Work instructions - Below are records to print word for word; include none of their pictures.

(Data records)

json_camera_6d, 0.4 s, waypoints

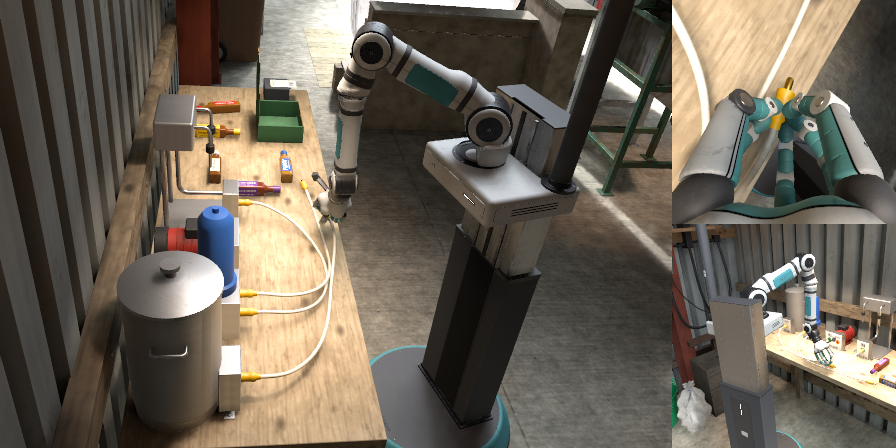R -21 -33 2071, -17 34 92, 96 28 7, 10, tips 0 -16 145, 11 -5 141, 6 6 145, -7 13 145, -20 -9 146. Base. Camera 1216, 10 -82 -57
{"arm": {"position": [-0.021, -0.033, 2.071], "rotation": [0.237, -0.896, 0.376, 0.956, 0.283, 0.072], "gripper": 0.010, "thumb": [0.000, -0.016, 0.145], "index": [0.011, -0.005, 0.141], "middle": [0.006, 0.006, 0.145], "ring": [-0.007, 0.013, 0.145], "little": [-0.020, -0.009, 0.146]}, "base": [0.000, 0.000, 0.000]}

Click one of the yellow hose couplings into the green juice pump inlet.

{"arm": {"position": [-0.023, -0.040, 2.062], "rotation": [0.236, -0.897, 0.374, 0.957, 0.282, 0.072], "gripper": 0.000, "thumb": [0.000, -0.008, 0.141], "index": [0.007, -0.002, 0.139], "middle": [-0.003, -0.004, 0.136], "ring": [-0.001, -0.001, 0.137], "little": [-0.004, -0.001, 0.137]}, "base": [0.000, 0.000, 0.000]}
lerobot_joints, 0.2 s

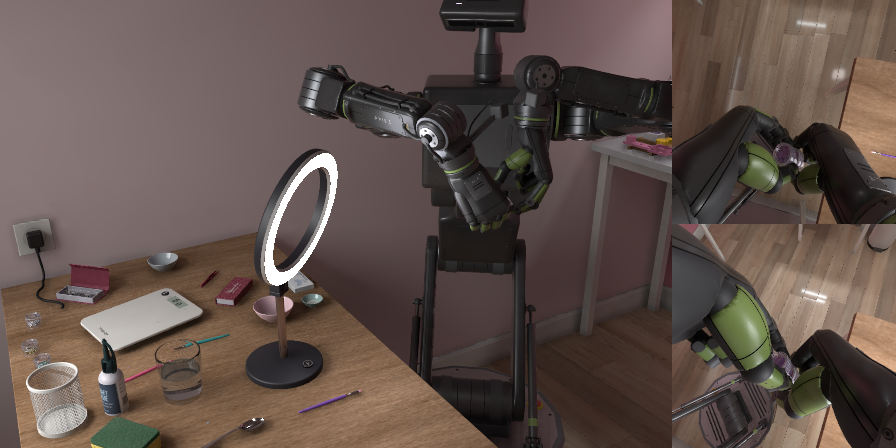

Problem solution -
json_camera_6d, 0.4 s, waypoints

R -21 -33 2071, -17 34 92, 96 28 7, 10, tips 0 -16 145, 11 -5 141, 6 6 145, -7 13 145, -20 -9 146. Base. Camera 1216, 10 -82 -57
{"arm": {"position": [-0.021, -0.033, 2.071], "rotation": [0.237, -0.896, 0.376, 0.956, 0.283, 0.072], "gripper": 0.010, "thumb": [0.000, -0.016, 0.145], "index": [0.011, -0.005, 0.141], "middle": [0.006, 0.006, 0.145], "ring": [-0.007, 0.013, 0.145], "little": [-0.020, -0.009, 0.146]}, "base": [0.000, 0.000, 0.000]}

Click one of the yellow hose couplings into the green juice pump inlet.

{"arm": {"position": [-0.023, -0.040, 2.062], "rotation": [0.236, -0.897, 0.374, 0.957, 0.282, 0.072], "gripper": 0.000, "thumb": [0.000, -0.008, 0.141], "index": [0.007, -0.002, 0.139], "middle": [-0.003, -0.004, 0.136], "ring": [-0.001, -0.001, 0.137], "little": [-0.004, -0.001, 0.137]}, "base": [0.000, 0.000, 0.000]}
lerobot_joints, 0.2 s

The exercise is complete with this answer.